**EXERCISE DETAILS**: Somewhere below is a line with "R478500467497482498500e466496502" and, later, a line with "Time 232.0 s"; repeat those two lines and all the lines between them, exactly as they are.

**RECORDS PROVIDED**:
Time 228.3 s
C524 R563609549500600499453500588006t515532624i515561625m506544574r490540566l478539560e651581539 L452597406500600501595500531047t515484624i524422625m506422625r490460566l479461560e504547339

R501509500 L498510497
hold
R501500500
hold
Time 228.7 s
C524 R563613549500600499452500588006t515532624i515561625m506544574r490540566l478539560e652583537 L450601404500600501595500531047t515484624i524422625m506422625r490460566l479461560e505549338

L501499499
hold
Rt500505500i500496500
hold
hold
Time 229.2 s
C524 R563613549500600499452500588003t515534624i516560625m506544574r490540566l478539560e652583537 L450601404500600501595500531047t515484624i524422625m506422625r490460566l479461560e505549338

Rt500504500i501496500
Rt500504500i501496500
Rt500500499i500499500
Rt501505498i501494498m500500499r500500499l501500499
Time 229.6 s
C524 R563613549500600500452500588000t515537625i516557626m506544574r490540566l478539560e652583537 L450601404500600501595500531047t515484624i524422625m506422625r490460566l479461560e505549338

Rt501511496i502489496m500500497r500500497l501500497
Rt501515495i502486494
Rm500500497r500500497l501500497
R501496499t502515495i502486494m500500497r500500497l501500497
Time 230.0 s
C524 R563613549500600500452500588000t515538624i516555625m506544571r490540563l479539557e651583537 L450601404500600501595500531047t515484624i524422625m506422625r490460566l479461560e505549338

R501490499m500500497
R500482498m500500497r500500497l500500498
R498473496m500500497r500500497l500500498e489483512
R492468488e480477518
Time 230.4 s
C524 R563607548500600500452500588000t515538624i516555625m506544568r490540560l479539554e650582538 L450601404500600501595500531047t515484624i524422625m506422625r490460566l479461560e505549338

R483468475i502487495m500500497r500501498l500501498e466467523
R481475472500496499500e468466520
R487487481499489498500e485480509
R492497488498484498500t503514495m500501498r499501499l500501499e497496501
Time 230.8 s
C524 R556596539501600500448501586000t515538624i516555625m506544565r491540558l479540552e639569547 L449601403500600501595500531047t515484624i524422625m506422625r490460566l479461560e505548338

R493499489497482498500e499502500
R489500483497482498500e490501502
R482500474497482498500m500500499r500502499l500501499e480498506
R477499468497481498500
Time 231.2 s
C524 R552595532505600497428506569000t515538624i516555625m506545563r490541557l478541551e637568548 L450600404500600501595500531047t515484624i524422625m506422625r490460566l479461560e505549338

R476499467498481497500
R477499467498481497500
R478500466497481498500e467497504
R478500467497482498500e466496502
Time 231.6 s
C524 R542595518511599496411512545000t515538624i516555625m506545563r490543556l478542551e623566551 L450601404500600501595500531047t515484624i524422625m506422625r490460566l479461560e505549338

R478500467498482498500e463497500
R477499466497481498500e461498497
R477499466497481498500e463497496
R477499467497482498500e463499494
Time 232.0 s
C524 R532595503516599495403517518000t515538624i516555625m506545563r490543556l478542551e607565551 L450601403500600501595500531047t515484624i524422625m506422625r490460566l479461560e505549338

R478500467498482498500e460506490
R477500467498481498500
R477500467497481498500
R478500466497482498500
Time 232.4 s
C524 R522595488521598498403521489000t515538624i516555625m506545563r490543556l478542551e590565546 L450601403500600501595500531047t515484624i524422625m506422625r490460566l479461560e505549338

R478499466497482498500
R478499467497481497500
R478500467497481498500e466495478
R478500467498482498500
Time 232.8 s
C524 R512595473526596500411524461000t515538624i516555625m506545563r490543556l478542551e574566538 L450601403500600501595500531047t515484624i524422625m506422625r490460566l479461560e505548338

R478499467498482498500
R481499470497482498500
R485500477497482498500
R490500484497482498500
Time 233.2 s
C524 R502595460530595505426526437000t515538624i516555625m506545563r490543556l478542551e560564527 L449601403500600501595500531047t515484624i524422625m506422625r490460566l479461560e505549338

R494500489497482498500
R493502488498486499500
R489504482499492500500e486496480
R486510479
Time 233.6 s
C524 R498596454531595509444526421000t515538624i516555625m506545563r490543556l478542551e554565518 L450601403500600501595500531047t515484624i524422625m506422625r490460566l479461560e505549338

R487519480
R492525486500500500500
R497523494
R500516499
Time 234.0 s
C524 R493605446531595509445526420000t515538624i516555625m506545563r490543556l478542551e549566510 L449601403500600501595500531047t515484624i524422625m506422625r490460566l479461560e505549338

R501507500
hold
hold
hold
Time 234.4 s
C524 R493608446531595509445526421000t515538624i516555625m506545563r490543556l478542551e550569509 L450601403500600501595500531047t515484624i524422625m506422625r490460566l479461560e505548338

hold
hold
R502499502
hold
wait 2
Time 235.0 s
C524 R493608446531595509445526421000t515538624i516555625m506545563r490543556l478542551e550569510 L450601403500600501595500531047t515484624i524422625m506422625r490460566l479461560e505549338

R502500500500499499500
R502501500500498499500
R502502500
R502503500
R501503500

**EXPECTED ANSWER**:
R478500467497482498500e466496502
Time 231.6 s
C524 R542595518511599496411512545000t515538624i516555625m506545563r490543556l478542551e623566551 L450601404500600501595500531047t515484624i524422625m506422625r490460566l479461560e505549338

R478500467498482498500e463497500
R477499466497481498500e461498497
R477499466497481498500e463497496
R477499467497482498500e463499494
Time 232.0 s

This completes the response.